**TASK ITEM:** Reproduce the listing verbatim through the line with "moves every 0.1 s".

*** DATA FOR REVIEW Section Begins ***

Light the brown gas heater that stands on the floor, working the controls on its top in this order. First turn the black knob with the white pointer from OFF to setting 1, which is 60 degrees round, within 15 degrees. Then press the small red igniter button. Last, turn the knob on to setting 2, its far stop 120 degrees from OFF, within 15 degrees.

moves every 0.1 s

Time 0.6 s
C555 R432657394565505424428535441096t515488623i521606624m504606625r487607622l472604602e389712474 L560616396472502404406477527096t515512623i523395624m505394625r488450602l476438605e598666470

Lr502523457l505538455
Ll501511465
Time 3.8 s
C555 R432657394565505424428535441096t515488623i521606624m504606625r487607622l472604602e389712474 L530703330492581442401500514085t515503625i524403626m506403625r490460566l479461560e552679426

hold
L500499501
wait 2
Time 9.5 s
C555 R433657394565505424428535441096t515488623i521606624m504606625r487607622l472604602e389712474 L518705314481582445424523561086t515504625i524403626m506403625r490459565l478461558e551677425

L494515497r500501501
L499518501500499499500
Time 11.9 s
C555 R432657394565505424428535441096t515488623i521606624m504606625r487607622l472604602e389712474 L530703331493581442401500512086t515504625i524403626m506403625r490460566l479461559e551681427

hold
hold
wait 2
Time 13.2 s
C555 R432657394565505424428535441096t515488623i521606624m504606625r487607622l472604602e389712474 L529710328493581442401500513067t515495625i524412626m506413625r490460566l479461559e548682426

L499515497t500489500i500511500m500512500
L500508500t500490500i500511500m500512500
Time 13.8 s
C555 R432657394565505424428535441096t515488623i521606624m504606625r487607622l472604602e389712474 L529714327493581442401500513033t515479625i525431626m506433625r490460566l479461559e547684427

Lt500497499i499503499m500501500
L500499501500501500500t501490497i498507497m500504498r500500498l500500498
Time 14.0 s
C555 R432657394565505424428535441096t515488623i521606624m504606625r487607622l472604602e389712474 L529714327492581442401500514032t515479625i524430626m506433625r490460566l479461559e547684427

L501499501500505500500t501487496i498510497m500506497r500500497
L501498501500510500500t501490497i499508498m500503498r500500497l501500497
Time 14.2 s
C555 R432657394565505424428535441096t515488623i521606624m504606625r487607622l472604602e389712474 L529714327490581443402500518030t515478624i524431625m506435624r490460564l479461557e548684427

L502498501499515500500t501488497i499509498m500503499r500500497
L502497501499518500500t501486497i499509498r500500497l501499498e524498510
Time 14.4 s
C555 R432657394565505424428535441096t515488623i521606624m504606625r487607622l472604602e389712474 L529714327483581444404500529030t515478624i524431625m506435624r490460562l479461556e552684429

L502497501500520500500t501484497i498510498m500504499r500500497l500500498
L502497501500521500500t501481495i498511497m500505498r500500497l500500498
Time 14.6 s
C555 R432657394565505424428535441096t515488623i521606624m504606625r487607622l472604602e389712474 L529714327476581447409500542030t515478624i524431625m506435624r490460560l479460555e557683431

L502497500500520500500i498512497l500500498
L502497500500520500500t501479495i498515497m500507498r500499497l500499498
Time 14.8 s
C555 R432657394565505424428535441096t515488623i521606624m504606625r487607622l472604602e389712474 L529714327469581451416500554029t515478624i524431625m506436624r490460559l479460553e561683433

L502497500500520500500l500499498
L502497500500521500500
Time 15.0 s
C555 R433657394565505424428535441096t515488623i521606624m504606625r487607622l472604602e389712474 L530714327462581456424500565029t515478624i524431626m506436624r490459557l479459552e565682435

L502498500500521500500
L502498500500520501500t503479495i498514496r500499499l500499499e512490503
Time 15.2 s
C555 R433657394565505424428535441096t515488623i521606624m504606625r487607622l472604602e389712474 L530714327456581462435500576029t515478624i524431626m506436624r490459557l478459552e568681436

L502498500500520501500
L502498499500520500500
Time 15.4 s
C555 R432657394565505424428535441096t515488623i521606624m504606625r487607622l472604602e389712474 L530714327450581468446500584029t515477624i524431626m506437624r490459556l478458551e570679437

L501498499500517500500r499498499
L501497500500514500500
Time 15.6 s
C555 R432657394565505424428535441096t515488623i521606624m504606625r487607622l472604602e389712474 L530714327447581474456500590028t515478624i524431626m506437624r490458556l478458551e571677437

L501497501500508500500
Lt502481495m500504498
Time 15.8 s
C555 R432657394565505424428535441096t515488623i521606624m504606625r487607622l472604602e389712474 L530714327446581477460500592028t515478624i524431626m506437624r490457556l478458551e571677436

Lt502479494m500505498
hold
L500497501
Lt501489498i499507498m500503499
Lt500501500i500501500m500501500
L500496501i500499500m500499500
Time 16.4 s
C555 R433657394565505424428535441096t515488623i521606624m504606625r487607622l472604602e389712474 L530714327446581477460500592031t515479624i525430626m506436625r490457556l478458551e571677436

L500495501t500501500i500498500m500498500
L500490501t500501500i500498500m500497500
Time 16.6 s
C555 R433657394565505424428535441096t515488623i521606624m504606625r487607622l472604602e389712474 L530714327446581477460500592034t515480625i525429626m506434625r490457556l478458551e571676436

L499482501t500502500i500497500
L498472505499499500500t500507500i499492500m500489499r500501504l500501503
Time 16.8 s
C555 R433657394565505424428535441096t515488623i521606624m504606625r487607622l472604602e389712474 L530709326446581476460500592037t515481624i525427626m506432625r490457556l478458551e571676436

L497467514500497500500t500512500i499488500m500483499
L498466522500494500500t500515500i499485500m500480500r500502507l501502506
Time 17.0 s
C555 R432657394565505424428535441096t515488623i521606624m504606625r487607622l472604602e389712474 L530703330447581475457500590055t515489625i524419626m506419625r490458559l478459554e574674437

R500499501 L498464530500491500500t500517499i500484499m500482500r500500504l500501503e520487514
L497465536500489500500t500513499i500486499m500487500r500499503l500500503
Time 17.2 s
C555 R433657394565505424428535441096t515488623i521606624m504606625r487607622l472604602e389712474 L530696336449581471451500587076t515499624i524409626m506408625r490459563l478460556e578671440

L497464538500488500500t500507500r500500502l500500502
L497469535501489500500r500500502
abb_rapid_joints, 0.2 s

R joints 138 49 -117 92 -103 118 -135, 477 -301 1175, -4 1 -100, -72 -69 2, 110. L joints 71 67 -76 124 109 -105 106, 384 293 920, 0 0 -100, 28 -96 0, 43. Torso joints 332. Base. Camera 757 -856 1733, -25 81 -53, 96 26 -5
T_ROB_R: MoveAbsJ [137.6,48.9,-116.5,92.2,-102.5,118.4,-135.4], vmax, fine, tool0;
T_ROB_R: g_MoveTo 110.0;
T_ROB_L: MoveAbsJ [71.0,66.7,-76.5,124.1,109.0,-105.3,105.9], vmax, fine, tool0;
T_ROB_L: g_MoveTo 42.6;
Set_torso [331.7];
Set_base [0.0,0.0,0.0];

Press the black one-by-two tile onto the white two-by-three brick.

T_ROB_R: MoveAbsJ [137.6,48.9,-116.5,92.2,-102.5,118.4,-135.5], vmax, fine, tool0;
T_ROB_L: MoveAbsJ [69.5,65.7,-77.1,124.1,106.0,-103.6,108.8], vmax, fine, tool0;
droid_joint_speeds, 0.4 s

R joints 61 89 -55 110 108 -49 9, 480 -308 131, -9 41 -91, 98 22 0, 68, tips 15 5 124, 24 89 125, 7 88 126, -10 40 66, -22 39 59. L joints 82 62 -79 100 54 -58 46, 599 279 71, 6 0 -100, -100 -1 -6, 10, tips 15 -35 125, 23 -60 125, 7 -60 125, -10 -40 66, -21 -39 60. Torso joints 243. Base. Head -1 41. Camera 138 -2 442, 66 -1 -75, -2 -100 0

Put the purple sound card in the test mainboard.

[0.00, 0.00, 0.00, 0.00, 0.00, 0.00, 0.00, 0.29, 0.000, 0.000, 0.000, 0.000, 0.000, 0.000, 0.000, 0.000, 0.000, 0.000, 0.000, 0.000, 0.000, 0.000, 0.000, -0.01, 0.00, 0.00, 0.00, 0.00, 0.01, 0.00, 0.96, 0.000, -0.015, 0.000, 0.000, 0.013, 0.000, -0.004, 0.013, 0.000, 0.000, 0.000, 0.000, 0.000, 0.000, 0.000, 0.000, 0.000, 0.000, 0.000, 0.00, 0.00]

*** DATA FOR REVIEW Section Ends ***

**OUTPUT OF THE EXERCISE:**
Light the brown gas heater that stands on the floor, working the controls on its top in this order. First turn the black knob with the white pointer from OFF to setting 1, which is 60 degrees round, within 15 degrees. Then press the small red igniter button. Last, turn the knob on to setting 2, its far stop 120 degrees from OFF, within 15 degrees.

moves every 0.1 s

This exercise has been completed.